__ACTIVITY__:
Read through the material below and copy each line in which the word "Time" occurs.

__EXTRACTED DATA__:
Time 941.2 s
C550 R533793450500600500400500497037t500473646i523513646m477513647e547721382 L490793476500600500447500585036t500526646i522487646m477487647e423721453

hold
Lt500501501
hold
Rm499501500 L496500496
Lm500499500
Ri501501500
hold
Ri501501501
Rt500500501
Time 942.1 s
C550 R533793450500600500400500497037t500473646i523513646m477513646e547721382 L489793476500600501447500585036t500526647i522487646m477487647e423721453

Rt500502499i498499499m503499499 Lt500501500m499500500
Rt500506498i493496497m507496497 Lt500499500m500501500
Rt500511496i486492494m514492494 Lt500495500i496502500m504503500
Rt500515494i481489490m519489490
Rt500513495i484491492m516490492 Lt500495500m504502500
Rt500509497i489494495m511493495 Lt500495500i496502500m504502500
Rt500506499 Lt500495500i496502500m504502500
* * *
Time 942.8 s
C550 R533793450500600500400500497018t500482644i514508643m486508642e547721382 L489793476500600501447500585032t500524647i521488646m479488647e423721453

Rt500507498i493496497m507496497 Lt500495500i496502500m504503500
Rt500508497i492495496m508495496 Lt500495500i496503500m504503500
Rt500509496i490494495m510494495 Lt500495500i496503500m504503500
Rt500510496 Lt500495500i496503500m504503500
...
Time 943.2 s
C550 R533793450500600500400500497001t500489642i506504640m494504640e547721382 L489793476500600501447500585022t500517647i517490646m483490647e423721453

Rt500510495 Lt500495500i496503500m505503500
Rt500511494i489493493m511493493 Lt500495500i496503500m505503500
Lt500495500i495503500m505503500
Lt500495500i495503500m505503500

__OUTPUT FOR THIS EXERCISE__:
Time 941.2 s
Time 942.1 s
Time 942.8 s
Time 943.2 s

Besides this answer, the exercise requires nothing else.